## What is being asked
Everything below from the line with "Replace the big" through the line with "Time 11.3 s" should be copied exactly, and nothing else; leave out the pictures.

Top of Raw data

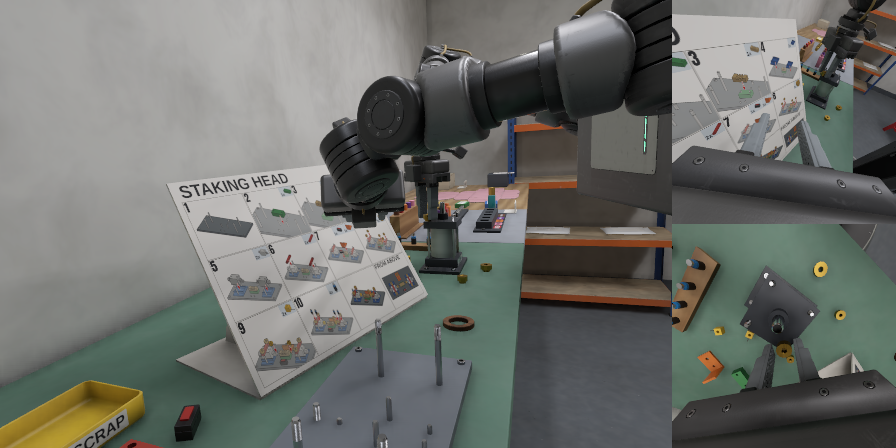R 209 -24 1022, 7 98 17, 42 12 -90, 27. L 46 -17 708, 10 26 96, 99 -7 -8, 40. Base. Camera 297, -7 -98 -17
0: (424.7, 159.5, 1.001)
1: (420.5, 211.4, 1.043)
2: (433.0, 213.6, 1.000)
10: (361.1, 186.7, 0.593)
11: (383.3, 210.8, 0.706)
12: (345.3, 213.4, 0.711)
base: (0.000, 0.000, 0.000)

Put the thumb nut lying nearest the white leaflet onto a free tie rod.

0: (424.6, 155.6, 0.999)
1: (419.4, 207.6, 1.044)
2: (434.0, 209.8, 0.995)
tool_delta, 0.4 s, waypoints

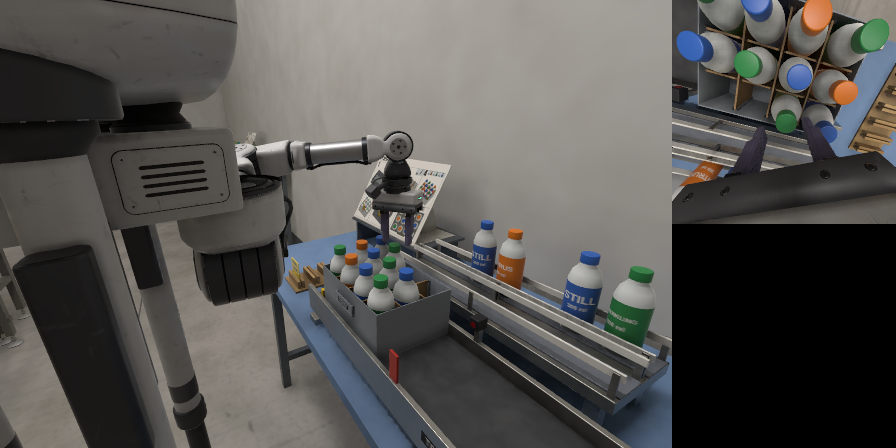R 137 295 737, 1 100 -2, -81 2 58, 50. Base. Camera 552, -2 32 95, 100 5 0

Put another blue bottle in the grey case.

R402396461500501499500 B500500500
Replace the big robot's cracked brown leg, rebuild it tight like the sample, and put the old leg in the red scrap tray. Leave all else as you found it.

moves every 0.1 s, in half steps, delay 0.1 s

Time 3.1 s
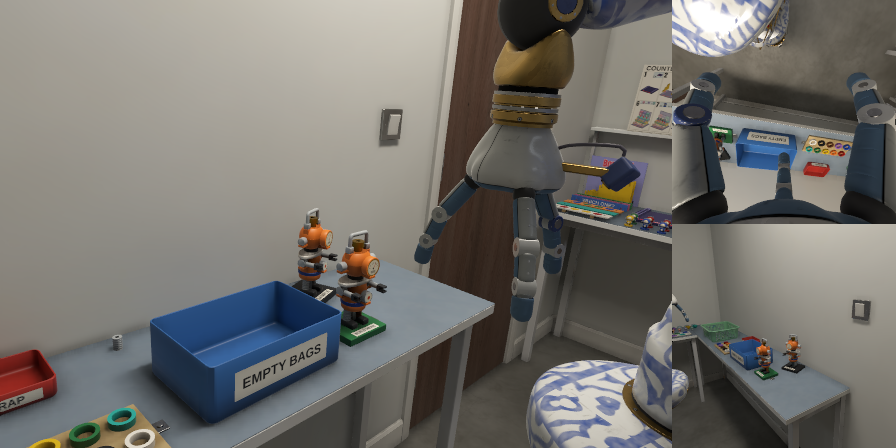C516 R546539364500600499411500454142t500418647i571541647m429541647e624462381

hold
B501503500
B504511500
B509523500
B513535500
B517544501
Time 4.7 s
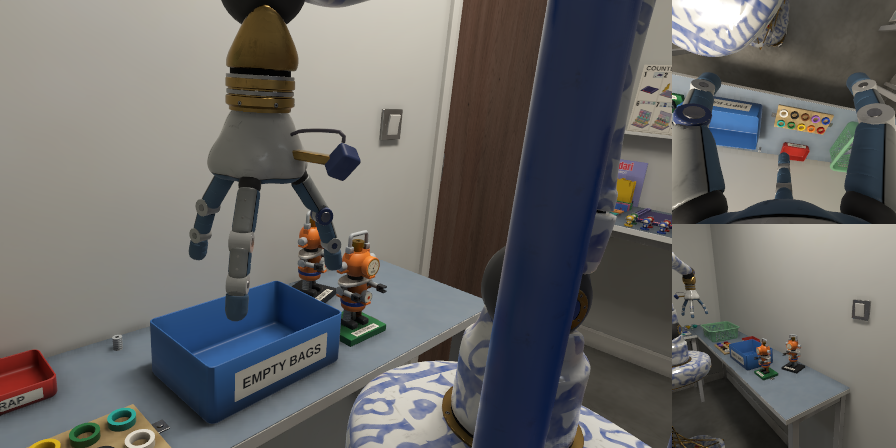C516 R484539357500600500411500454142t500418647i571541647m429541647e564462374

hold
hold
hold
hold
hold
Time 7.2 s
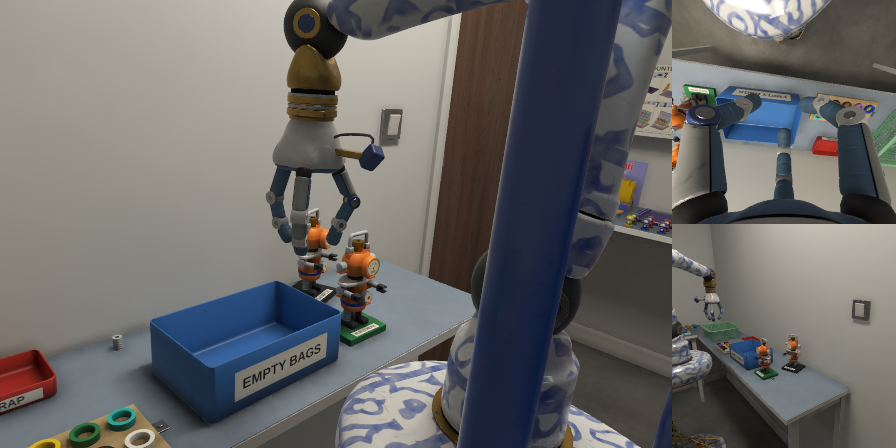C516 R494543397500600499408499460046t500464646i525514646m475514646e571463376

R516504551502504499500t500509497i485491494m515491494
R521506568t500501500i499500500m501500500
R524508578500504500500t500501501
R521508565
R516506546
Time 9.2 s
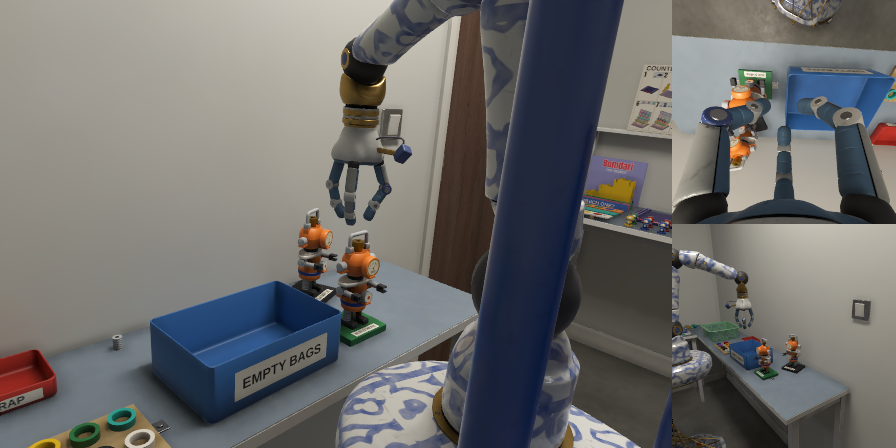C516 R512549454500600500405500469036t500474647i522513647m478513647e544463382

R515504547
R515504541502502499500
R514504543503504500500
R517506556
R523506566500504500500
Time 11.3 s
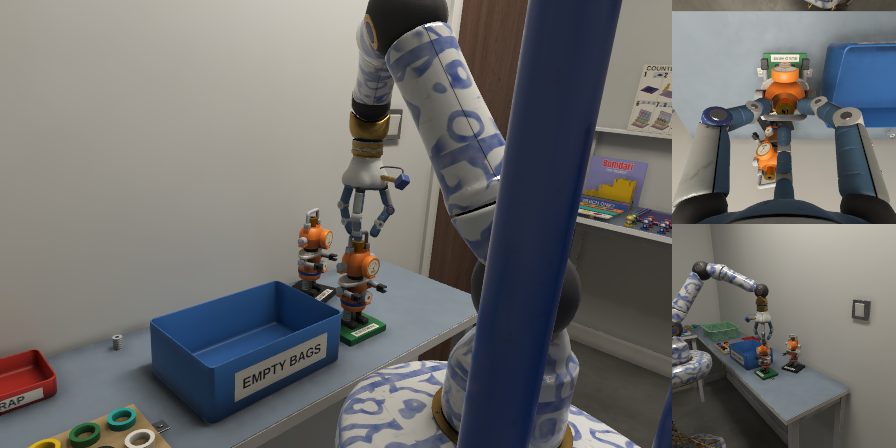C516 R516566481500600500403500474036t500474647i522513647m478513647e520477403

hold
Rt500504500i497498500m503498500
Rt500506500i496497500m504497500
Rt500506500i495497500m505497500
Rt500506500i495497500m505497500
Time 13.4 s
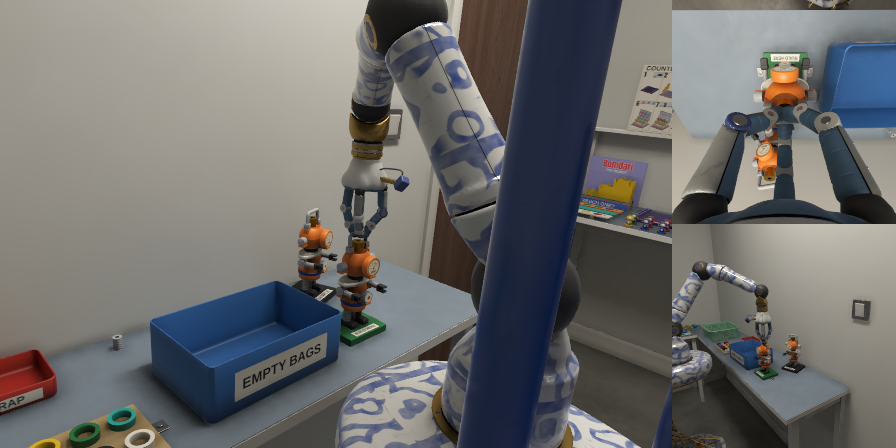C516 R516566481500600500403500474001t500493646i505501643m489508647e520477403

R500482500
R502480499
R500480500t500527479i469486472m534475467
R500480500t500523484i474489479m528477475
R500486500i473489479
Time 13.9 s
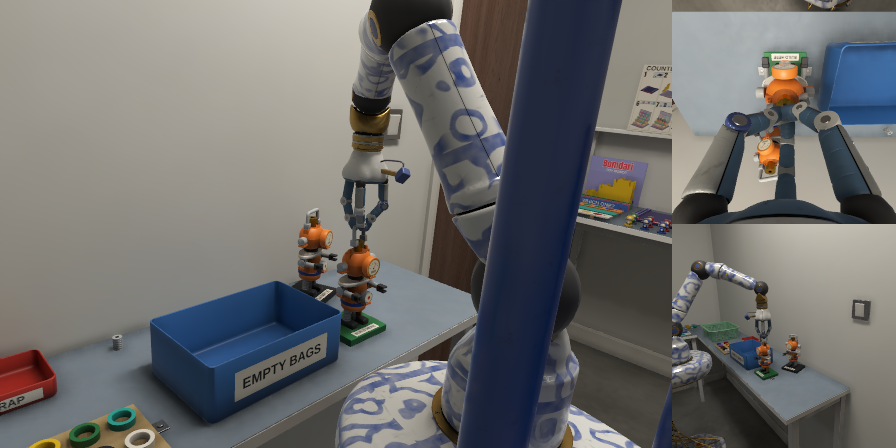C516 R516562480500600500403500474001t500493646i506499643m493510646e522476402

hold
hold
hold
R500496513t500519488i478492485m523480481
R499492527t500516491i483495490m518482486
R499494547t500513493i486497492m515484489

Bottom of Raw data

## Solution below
Replace the big robot's cracked brown leg, rebuild it tight like the sample, and put the old leg in the red scrap tray. Leave all else as you found it.

moves every 0.1 s, in half steps, delay 0.1 s

Time 3.1 s
C516 R546539364500600499411500454142t500418647i571541647m429541647e624462381

hold
B501503500
B504511500
B509523500
B513535500
B517544501
Time 4.7 s
C516 R484539357500600500411500454142t500418647i571541647m429541647e564462374

hold
hold
hold
hold
hold
Time 7.2 s
C516 R494543397500600499408499460046t500464646i525514646m475514646e571463376

R516504551502504499500t500509497i485491494m515491494
R521506568t500501500i499500500m501500500
R524508578500504500500t500501501
R521508565
R516506546
Time 9.2 s
C516 R512549454500600500405500469036t500474647i522513647m478513647e544463382

R515504547
R515504541502502499500
R514504543503504500500
R517506556
R523506566500504500500
Time 11.3 s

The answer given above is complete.